1995-96 CompUSA Citrus Bowl

(1 January 1996)

Tennessee Football vs. FB-OhioState[1]

Tennessee 20 Ohio State 14

Florida Citrus Bowl Stadium

Continuing on with 1995, after beating Bama soundly and ending the 10-year drought against the Crimson Tide, the Tennessee Volunteers finished out their regular season at 10-1. Their only loss coming at the hands of the Florida Gators in a 62-37 drubbing which tarnishes the 1995 team’s otherwise exemplary record. Tennessee finished the season ranked 4th, but in the days of the so-called Bowl Alliance, the “premier” bowls were reserved only for conference champions, thus, Tennessee received a bid to the “first outside the money” CompUSA Florida Citrus Bowl to take on the similarly situated Ohio State Buckeyes, who lost their last game of the season against arch-rival Michigan, and with it the Big 11 10 title, and ended the seasons ranked … uhh … 4th also.

1996 Florida Citrus Bowl

Cover from the Official 1996 Citrus Bowl Program. Ohio State later sued the bowl committee for omitting “THE” (in all caps and 72 pt font) from their name — the matter was ultimately resolved in a settlement whereby Ohio State received a case of oranges and an autographed photo of Mickey Mouse.
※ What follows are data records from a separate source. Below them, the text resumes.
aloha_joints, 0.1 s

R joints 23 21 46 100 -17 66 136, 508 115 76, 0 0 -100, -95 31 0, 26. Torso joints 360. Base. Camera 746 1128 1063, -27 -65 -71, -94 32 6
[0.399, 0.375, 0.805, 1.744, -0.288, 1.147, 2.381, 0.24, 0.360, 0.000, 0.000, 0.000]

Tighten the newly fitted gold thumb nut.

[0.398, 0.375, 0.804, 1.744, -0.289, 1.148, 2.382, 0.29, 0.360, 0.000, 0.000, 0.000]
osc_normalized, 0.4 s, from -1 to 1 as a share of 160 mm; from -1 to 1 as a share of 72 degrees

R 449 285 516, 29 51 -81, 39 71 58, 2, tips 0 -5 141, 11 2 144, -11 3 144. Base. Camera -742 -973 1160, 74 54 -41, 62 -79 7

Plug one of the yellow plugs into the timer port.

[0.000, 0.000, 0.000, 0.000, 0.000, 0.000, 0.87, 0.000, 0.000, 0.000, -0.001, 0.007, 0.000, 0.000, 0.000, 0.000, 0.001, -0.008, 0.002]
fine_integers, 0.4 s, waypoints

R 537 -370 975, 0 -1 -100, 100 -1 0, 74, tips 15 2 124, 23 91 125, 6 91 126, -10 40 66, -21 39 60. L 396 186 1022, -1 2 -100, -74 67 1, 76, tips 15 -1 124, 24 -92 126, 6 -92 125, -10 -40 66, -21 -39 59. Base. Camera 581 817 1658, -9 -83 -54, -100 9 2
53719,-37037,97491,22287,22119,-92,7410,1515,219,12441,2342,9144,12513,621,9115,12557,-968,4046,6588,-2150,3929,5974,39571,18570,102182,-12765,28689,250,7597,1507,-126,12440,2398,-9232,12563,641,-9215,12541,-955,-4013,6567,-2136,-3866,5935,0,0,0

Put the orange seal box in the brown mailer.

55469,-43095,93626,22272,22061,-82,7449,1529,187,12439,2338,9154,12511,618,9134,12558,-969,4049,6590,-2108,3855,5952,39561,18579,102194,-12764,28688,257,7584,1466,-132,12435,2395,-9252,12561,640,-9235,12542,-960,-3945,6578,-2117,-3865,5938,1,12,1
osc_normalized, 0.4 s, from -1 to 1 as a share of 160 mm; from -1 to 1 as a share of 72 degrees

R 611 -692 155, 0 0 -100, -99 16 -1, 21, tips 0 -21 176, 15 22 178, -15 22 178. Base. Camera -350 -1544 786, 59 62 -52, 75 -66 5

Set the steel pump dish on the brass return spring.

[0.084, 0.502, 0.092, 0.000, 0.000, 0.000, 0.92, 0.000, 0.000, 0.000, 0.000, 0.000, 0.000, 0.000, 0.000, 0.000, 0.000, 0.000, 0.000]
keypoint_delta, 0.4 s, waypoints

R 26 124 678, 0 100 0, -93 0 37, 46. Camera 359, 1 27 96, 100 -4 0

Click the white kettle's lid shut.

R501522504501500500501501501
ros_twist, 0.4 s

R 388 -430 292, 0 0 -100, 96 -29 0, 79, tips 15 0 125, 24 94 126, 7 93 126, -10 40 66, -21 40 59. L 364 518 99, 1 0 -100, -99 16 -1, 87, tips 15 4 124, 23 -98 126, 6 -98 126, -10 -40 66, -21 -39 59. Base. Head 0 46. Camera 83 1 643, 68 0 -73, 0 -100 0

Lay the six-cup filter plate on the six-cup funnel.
The fact of the matter remains, no matter what either school would claim publicly, neither Tennessee nor Ohio State wanted to be in Orlando on New Year’s Day. Both had completed 1-loss seasons, and both came within a half of playing for the National Championship or, at a minimum, playing in one of the top-tier Alliance Bowls. Ohio State wanted to be in Pasadena and Tennessee in New Orleans or Tempe. Regardless of what they wanted, they were set to play one another in a game which — in my book — ranks as one of the best bowl games I’ve ever watched in person or on television.